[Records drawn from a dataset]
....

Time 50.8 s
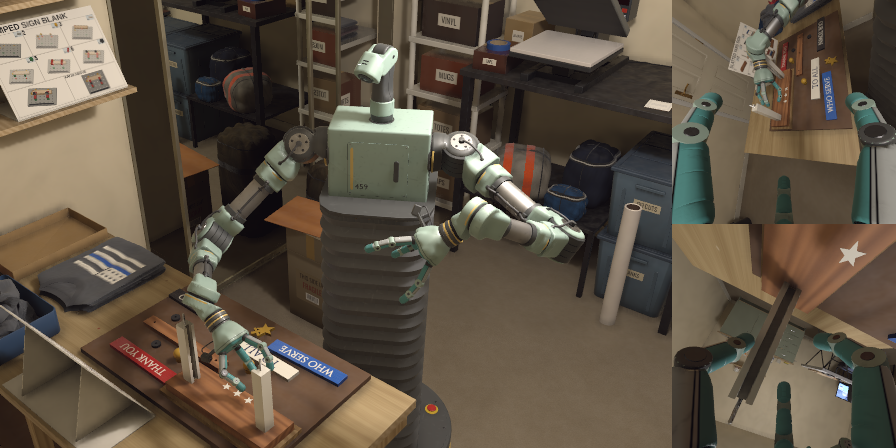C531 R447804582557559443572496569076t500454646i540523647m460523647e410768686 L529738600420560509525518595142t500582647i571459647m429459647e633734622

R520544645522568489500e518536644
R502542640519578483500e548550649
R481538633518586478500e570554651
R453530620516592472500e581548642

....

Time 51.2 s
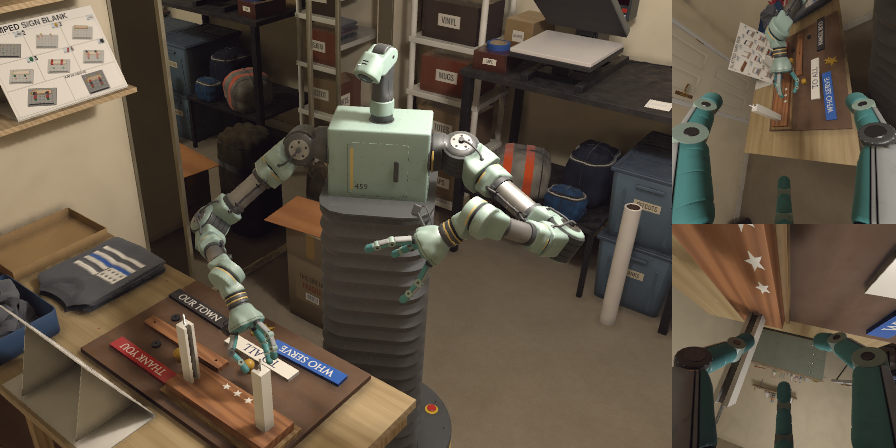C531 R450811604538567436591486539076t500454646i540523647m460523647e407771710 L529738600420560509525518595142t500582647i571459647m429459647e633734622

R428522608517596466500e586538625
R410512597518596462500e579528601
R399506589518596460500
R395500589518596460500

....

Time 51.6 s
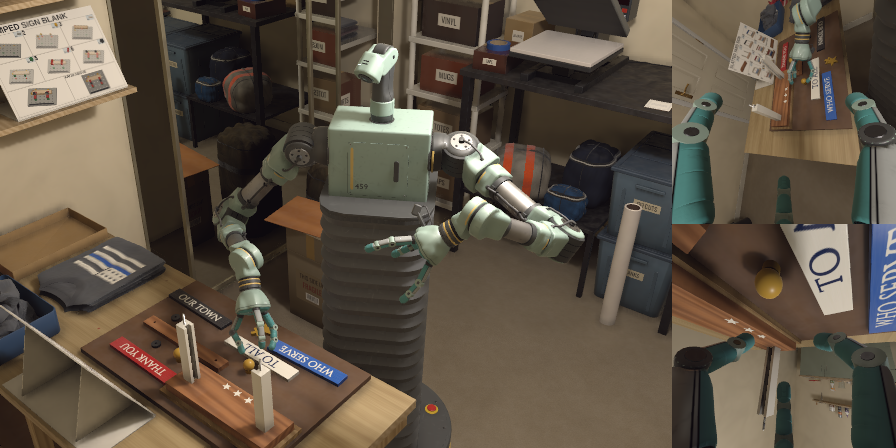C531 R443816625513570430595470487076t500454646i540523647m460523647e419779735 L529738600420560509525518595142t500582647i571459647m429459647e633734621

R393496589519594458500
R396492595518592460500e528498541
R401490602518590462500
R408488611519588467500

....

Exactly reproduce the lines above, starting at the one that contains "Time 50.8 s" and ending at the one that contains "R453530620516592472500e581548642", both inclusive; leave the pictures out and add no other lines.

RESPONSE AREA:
Time 50.8 s
C531 R447804582557559443572496569076t500454646i540523647m460523647e410768686 L529738600420560509525518595142t500582647i571459647m429459647e633734622

R520544645522568489500e518536644
R502542640519578483500e548550649
R481538633518586478500e570554651
R453530620516592472500e581548642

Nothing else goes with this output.